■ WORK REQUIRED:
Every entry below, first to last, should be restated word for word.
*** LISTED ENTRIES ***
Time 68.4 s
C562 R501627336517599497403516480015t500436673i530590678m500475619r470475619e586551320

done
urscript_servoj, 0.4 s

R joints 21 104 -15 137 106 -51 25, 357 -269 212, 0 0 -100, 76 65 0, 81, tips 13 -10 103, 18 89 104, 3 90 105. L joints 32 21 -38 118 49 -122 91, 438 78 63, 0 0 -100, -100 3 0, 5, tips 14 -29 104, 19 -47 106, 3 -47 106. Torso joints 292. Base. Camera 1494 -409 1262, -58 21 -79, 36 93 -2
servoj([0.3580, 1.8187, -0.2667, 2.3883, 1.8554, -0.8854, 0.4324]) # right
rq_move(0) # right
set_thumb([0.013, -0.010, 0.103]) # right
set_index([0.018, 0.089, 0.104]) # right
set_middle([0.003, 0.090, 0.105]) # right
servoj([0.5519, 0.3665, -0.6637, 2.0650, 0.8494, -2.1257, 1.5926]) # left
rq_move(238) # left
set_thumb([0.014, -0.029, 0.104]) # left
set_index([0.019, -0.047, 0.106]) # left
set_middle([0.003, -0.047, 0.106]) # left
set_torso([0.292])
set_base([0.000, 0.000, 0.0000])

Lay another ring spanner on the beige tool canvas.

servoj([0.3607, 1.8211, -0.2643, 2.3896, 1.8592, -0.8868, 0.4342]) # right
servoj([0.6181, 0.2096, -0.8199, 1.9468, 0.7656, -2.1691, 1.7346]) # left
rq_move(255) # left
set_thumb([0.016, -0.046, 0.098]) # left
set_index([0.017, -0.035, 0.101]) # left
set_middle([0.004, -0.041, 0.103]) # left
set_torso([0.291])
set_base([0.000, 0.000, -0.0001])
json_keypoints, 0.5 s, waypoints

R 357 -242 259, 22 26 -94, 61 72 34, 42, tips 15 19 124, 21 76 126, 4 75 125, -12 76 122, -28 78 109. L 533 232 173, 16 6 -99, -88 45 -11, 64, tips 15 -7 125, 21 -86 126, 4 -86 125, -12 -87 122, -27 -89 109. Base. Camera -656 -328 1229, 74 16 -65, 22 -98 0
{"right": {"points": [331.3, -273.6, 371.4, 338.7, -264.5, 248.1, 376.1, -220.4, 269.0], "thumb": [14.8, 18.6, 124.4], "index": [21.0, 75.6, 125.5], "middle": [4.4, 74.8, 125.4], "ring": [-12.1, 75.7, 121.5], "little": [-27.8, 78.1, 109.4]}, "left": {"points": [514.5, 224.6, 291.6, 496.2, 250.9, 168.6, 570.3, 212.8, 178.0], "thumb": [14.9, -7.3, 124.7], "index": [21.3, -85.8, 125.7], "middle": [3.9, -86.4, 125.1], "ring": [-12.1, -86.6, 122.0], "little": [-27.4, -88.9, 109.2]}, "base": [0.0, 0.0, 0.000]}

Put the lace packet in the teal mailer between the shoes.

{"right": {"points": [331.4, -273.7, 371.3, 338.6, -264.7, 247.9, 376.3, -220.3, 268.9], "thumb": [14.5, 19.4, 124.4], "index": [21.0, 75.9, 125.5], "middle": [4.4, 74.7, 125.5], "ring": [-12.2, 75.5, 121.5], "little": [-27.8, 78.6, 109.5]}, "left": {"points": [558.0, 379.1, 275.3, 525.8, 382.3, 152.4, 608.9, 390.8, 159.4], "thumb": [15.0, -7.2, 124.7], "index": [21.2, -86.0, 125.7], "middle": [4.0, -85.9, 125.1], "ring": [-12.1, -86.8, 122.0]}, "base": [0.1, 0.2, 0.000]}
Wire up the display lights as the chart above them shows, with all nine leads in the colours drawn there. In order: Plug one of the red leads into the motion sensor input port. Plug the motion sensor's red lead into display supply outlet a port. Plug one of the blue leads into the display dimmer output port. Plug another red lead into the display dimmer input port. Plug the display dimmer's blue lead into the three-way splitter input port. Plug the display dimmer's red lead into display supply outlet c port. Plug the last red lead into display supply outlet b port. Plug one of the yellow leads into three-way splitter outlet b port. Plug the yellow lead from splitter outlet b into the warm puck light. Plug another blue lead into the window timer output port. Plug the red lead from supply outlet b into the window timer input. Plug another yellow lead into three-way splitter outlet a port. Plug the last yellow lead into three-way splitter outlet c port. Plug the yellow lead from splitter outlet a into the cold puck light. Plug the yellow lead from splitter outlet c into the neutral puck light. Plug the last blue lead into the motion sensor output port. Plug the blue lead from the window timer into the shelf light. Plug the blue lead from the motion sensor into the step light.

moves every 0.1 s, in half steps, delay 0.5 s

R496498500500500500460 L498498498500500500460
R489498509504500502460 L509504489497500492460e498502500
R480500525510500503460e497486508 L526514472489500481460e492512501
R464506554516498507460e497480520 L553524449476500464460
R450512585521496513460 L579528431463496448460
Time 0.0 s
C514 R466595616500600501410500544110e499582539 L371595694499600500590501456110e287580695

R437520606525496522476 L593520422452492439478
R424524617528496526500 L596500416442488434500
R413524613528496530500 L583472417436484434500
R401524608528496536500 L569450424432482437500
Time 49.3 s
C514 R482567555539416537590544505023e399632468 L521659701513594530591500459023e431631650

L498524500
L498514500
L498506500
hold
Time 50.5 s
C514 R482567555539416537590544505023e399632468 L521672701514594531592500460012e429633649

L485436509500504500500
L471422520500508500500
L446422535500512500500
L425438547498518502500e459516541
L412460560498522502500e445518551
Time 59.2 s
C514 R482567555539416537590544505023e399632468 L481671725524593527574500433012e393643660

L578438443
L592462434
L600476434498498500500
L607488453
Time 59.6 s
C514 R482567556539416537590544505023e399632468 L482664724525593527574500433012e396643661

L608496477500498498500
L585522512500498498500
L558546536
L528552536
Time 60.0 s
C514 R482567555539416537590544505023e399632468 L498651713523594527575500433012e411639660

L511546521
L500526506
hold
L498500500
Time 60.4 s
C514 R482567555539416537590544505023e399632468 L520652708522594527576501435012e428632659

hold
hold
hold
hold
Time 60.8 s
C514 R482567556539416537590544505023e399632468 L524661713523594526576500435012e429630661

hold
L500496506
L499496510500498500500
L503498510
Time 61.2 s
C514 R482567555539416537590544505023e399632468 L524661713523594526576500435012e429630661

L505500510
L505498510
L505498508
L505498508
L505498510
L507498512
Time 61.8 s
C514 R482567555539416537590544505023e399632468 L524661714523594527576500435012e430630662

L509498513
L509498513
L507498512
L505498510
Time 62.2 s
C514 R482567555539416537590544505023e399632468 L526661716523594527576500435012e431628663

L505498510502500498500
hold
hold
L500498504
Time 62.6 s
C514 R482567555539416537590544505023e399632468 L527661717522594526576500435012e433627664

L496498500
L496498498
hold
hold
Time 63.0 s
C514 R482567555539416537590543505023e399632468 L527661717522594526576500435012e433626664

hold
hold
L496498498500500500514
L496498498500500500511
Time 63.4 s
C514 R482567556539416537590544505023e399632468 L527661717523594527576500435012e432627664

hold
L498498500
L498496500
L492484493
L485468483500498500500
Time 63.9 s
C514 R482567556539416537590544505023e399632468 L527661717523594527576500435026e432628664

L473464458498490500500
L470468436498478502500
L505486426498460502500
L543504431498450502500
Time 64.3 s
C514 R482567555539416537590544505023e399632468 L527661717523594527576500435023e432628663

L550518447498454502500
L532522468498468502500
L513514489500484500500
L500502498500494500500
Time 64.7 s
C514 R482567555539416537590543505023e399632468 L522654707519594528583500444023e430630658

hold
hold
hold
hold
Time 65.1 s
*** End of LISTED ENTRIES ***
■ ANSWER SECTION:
Time 68.4 s
C562 R501627336517599497403516480015t500436673i530590678m500475619r470475619e586551320

done
urscript_servoj, 0.4 s

R joints 21 104 -15 137 106 -51 25, 357 -269 212, 0 0 -100, 76 65 0, 81, tips 13 -10 103, 18 89 104, 3 90 105. L joints 32 21 -38 118 49 -122 91, 438 78 63, 0 0 -100, -100 3 0, 5, tips 14 -29 104, 19 -47 106, 3 -47 106. Torso joints 292. Base. Camera 1494 -409 1262, -58 21 -79, 36 93 -2
servoj([0.3580, 1.8187, -0.2667, 2.3883, 1.8554, -0.8854, 0.4324]) # right
rq_move(0) # right
set_thumb([0.013, -0.010, 0.103]) # right
set_index([0.018, 0.089, 0.104]) # right
set_middle([0.003, 0.090, 0.105]) # right
servoj([0.5519, 0.3665, -0.6637, 2.0650, 0.8494, -2.1257, 1.5926]) # left
rq_move(238) # left
set_thumb([0.014, -0.029, 0.104]) # left
set_index([0.019, -0.047, 0.106]) # left
set_middle([0.003, -0.047, 0.106]) # left
set_torso([0.292])
set_base([0.000, 0.000, 0.0000])

Lay another ring spanner on the beige tool canvas.

servoj([0.3607, 1.8211, -0.2643, 2.3896, 1.8592, -0.8868, 0.4342]) # right
servoj([0.6181, 0.2096, -0.8199, 1.9468, 0.7656, -2.1691, 1.7346]) # left
rq_move(255) # left
set_thumb([0.016, -0.046, 0.098]) # left
set_index([0.017, -0.035, 0.101]) # left
set_middle([0.004, -0.041, 0.103]) # left
set_torso([0.291])
set_base([0.000, 0.000, -0.0001])
json_keypoints, 0.5 s, waypoints

R 357 -242 259, 22 26 -94, 61 72 34, 42, tips 15 19 124, 21 76 126, 4 75 125, -12 76 122, -28 78 109. L 533 232 173, 16 6 -99, -88 45 -11, 64, tips 15 -7 125, 21 -86 126, 4 -86 125, -12 -87 122, -27 -89 109. Base. Camera -656 -328 1229, 74 16 -65, 22 -98 0
{"right": {"points": [331.3, -273.6, 371.4, 338.7, -264.5, 248.1, 376.1, -220.4, 269.0], "thumb": [14.8, 18.6, 124.4], "index": [21.0, 75.6, 125.5], "middle": [4.4, 74.8, 125.4], "ring": [-12.1, 75.7, 121.5], "little": [-27.8, 78.1, 109.4]}, "left": {"points": [514.5, 224.6, 291.6, 496.2, 250.9, 168.6, 570.3, 212.8, 178.0], "thumb": [14.9, -7.3, 124.7], "index": [21.3, -85.8, 125.7], "middle": [3.9, -86.4, 125.1], "ring": [-12.1, -86.6, 122.0], "little": [-27.4, -88.9, 109.2]}, "base": [0.0, 0.0, 0.000]}

Put the lace packet in the teal mailer between the shoes.

{"right": {"points": [331.4, -273.7, 371.3, 338.6, -264.7, 247.9, 376.3, -220.3, 268.9], "thumb": [14.5, 19.4, 124.4], "index": [21.0, 75.9, 125.5], "middle": [4.4, 74.7, 125.5], "ring": [-12.2, 75.5, 121.5], "little": [-27.8, 78.6, 109.5]}, "left": {"points": [558.0, 379.1, 275.3, 525.8, 382.3, 152.4, 608.9, 390.8, 159.4], "thumb": [15.0, -7.2, 124.7], "index": [21.2, -86.0, 125.7], "middle": [4.0, -85.9, 125.1], "ring": [-12.1, -86.8, 122.0]}, "base": [0.1, 0.2, 0.000]}
Wire up the display lights as the chart above them shows, with all nine leads in the colours drawn there. In order: Plug one of the red leads into the motion sensor input port. Plug the motion sensor's red lead into display supply outlet a port. Plug one of the blue leads into the display dimmer output port. Plug another red lead into the display dimmer input port. Plug the display dimmer's blue lead into the three-way splitter input port. Plug the display dimmer's red lead into display supply outlet c port. Plug the last red lead into display supply outlet b port. Plug one of the yellow leads into three-way splitter outlet b port. Plug the yellow lead from splitter outlet b into the warm puck light. Plug another blue lead into the window timer output port. Plug the red lead from supply outlet b into the window timer input. Plug another yellow lead into three-way splitter outlet a port. Plug the last yellow lead into three-way splitter outlet c port. Plug the yellow lead from splitter outlet a into the cold puck light. Plug the yellow lead from splitter outlet c into the neutral puck light. Plug the last blue lead into the motion sensor output port. Plug the blue lead from the window timer into the shelf light. Plug the blue lead from the motion sensor into the step light.

moves every 0.1 s, in half steps, delay 0.5 s

R496498500500500500460 L498498498500500500460
R489498509504500502460 L509504489497500492460e498502500
R480500525510500503460e497486508 L526514472489500481460e492512501
R464506554516498507460e497480520 L553524449476500464460
R450512585521496513460 L579528431463496448460
Time 0.0 s
C514 R466595616500600501410500544110e499582539 L371595694499600500590501456110e287580695

R437520606525496522476 L593520422452492439478
R424524617528496526500 L596500416442488434500
R413524613528496530500 L583472417436484434500
R401524608528496536500 L569450424432482437500
Time 49.3 s
C514 R482567555539416537590544505023e399632468 L521659701513594530591500459023e431631650

L498524500
L498514500
L498506500
hold
Time 50.5 s
C514 R482567555539416537590544505023e399632468 L521672701514594531592500460012e429633649

L485436509500504500500
L471422520500508500500
L446422535500512500500
L425438547498518502500e459516541
L412460560498522502500e445518551
Time 59.2 s
C514 R482567555539416537590544505023e399632468 L481671725524593527574500433012e393643660

L578438443
L592462434
L600476434498498500500
L607488453
Time 59.6 s
C514 R482567556539416537590544505023e399632468 L482664724525593527574500433012e396643661

L608496477500498498500
L585522512500498498500
L558546536
L528552536
Time 60.0 s
C514 R482567555539416537590544505023e399632468 L498651713523594527575500433012e411639660

L511546521
L500526506
hold
L498500500
Time 60.4 s
C514 R482567555539416537590544505023e399632468 L520652708522594527576501435012e428632659

hold
hold
hold
hold
Time 60.8 s
C514 R482567556539416537590544505023e399632468 L524661713523594526576500435012e429630661

hold
L500496506
L499496510500498500500
L503498510
Time 61.2 s
C514 R482567555539416537590544505023e399632468 L524661713523594526576500435012e429630661

L505500510
L505498510
L505498508
L505498508
L505498510
L507498512
Time 61.8 s
C514 R482567555539416537590544505023e399632468 L524661714523594527576500435012e430630662

L509498513
L509498513
L507498512
L505498510
Time 62.2 s
C514 R482567555539416537590544505023e399632468 L526661716523594527576500435012e431628663

L505498510502500498500
hold
hold
L500498504
Time 62.6 s
C514 R482567555539416537590544505023e399632468 L527661717522594526576500435012e433627664

L496498500
L496498498
hold
hold
Time 63.0 s
C514 R482567555539416537590543505023e399632468 L527661717522594526576500435012e433626664

hold
hold
L496498498500500500514
L496498498500500500511
Time 63.4 s
C514 R482567556539416537590544505023e399632468 L527661717523594527576500435012e432627664

hold
L498498500
L498496500
L492484493
L485468483500498500500
Time 63.9 s
C514 R482567556539416537590544505023e399632468 L527661717523594527576500435026e432628664

L473464458498490500500
L470468436498478502500
L505486426498460502500
L543504431498450502500
Time 64.3 s
C514 R482567555539416537590544505023e399632468 L527661717523594527576500435023e432628663

L550518447498454502500
L532522468498468502500
L513514489500484500500
L500502498500494500500
Time 64.7 s
C514 R482567555539416537590543505023e399632468 L522654707519594528583500444023e430630658

hold
hold
hold
hold
Time 65.1 s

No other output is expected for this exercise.